Purdue University Calumet: not bad; a small forest of relative compatriots. He-she listens in on their chatty banter. The tree next to her-him complains of crowding. Time to move on, although he-she can revisit here.
Then Purdy was kind of interesting but not enough to linger. At least today. I want to be purdy, Core-Alena thinks after teleporting in. And so she-he will have that option… in a more human way, that is.
So that’s all the “purd” sims. His-her vertical travels have ended. Time for horizontal. Time to step out of the ground and into the air again.
First things first, she-he thinks upon changing over into the gun totting form he-she had last year.
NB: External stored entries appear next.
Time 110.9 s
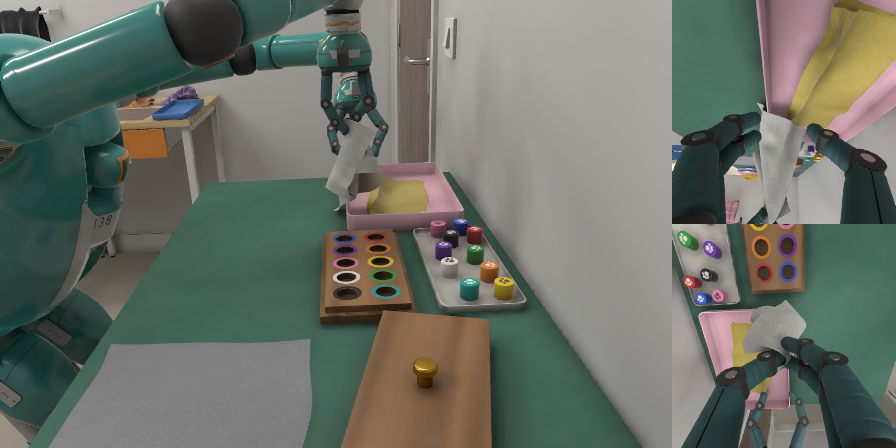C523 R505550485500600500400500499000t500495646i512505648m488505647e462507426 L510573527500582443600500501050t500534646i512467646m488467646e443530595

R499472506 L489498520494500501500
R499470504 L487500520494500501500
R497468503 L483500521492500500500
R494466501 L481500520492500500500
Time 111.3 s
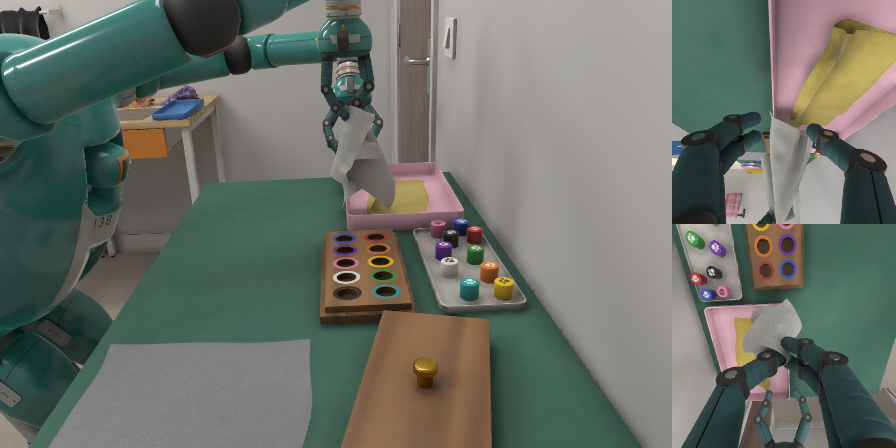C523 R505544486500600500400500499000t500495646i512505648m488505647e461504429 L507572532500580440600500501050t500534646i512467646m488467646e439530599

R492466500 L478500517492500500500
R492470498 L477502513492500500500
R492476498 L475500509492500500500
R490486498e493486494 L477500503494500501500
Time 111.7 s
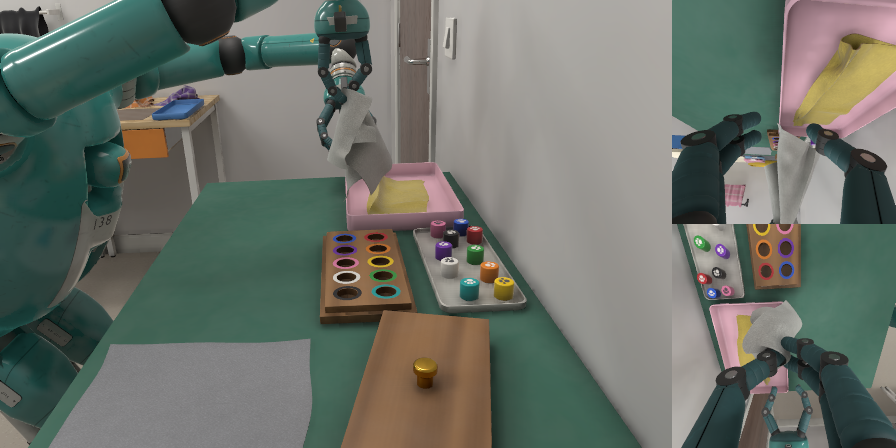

Kill the people in this house for causing her-him so much trouble.
Lucky for them they weren’t home. Core-Alena then moved on and forgot about his-her initial, cold blooded plan. She-he had bigger fish to kill fry. Purden Castle.
He-she ditched her-his weaponized self again halfway up the steep mountain. “More traction this way,” he-she purred, at one with the small engine.
The lust for killing went away with the transformation. Why am I here in the first place? she-he wondered neutrally at the top, just over the line in Cloudmont now. Dragon?
Inspired by the castle, he-she changed again. To a he. Apparently “purdy” will have to wait.
more shifts
He was on the other edge of Cloudmont now, waiting for Doris with ruler in hand. Doris was late. Doris didn’t deserve much sympathy.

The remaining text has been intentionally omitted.